I was recently invited to participate in a horse therapy session. I’ve never been part of such an event and it was really more impressive than I had expected. It turned out to be a great way to reflect on the beginning of the school year since the theme of the session was relatinships – specifically compliance versus connections.

I’ve been wanting to write in depth about the session but it’s really not my story to tell. The idea though was that one can not force a relationship. There are many small connections that must be made before trust and a partnership can be formed. Trying to immediately force compliance onto someone takes away choice and can stall a relationship. It can remove intimacy needed to form a successful partnership.

Reflecting on this session really made me think about starting the upccoming school year and the flood of “team builders” and “ice breakers” that are about to consume our social media feeds.

I hate participating in ice breakers. They almost always skip the “small connections” phase and immediately demand unearned intimacy and trust. I remember taking a diversity PD session a few years ago that began with the instructors giving each table group a big piece of post it paper and asking us to write down all the racial slurs we had ever heard. When everyone balked at this the instructor insisted it was a ‘safe space’. Nope. We all still just looked at each other. There was no development of trust. It wasn’t a safe space.
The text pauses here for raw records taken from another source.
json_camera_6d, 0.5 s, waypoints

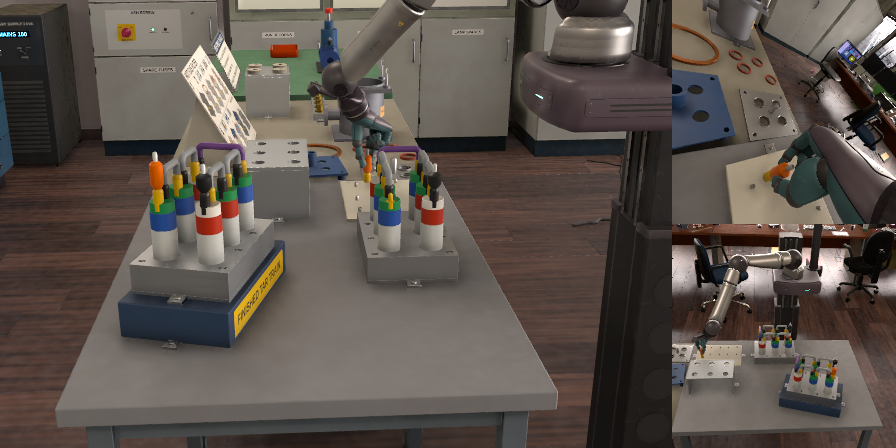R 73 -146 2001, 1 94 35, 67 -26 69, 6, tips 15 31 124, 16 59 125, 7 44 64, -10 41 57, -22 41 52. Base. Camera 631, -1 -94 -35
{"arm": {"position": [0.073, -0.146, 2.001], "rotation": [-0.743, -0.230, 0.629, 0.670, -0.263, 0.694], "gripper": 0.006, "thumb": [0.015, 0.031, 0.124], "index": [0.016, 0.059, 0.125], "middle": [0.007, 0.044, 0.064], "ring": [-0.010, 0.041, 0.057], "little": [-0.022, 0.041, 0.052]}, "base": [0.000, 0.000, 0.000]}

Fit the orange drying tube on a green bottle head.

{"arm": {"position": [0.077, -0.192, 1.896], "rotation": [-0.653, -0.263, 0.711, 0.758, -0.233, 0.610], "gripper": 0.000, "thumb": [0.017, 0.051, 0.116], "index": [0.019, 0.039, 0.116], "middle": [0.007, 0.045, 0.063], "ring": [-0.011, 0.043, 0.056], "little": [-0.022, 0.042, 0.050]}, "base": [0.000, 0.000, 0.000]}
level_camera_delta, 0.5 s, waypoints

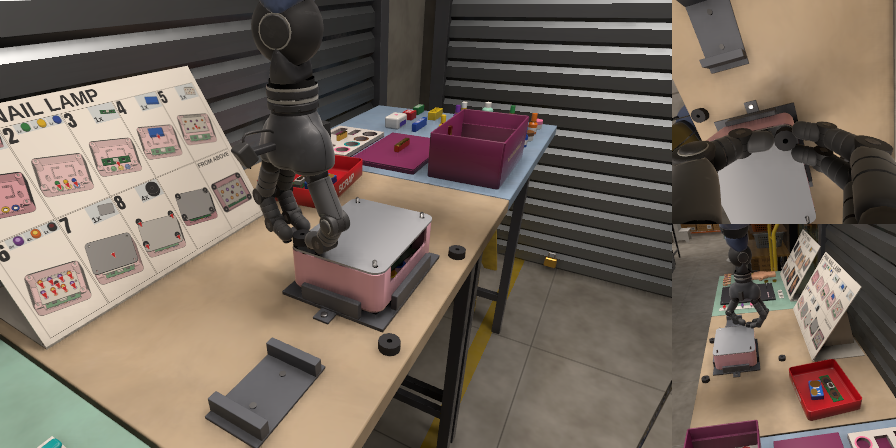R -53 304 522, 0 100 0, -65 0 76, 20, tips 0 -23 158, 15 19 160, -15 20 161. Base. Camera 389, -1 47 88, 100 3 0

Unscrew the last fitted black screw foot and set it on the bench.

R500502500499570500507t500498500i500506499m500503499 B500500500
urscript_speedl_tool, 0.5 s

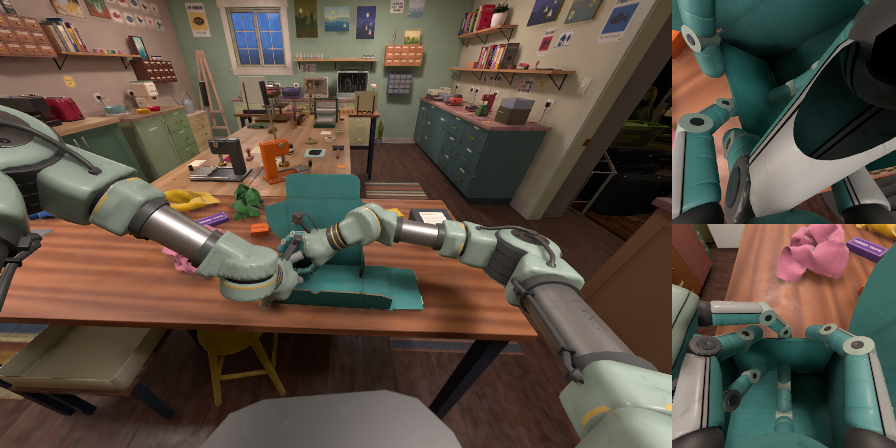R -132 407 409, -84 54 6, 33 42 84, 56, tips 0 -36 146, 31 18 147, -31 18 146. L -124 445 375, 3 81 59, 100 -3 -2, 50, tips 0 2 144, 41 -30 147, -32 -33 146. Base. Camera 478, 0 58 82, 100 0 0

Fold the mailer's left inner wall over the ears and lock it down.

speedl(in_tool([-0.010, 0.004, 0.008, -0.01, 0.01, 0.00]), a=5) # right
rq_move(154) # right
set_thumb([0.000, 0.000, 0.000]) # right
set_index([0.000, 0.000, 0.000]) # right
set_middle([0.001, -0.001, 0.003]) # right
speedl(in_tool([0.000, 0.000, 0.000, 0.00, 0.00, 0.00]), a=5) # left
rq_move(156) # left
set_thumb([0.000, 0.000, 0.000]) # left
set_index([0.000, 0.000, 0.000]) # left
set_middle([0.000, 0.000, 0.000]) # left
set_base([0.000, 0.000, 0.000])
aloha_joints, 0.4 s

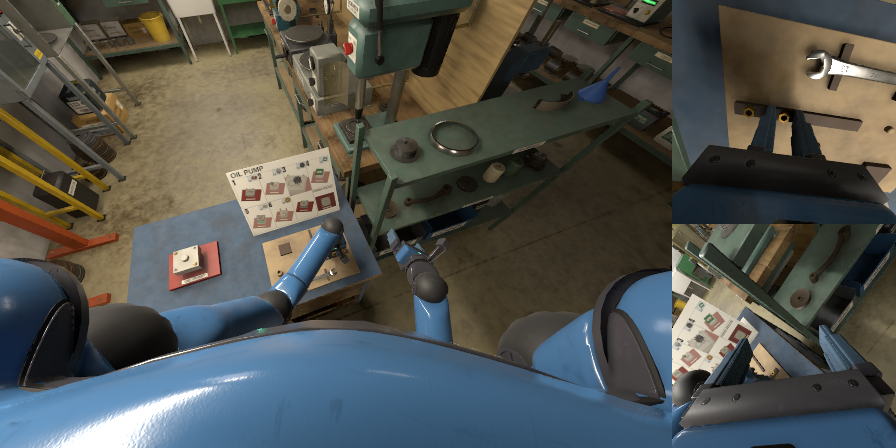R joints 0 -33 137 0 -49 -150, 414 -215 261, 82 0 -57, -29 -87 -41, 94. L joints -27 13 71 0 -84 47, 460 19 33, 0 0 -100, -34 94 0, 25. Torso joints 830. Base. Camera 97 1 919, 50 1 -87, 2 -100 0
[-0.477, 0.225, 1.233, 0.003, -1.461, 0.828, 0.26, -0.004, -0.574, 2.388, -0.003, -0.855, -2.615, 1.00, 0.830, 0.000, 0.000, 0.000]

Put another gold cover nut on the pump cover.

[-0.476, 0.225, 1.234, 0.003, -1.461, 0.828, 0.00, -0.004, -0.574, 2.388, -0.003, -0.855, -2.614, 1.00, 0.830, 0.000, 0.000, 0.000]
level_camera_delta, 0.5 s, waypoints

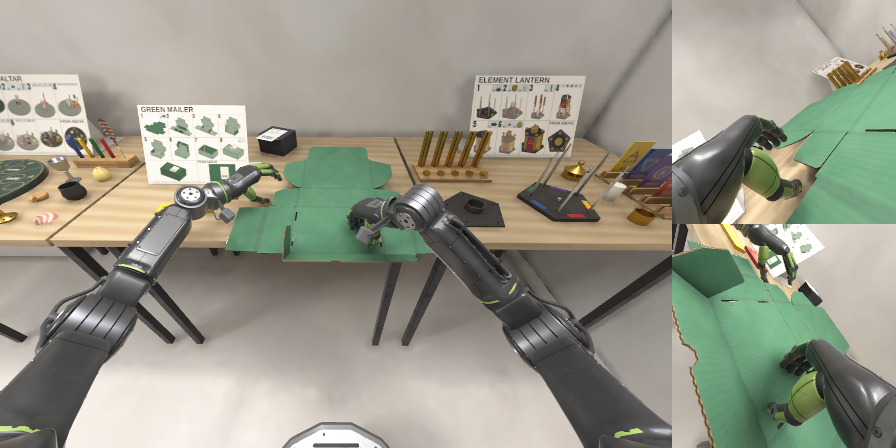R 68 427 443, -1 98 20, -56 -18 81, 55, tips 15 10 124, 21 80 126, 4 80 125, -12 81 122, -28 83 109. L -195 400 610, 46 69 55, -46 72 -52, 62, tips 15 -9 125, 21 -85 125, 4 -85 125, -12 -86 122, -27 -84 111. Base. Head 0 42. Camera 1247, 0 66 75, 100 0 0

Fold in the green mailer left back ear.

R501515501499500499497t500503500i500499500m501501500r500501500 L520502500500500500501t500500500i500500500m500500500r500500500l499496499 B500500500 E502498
The anecdotes don’t even need to be that drastic. I still get flop sweat from some of my comments when college professors asked us to introduce ourselves and tell the class something interesting about ourselves. That was over 2 decades ago! What often gets overlooked is that trust and intimacy takes time to develop and that these ice breakers are blunt force weapons that try to coerce intimate details.

A big thing missing from most ice breaker activities is the ability to opt out. Allowing students to not participate helps let them know that the teacher respect their privacy, dignity, and choices. Also important is that there is nothing organic about ice breakers. The conversations are forced. The games are not really conducive to playing and easy fun.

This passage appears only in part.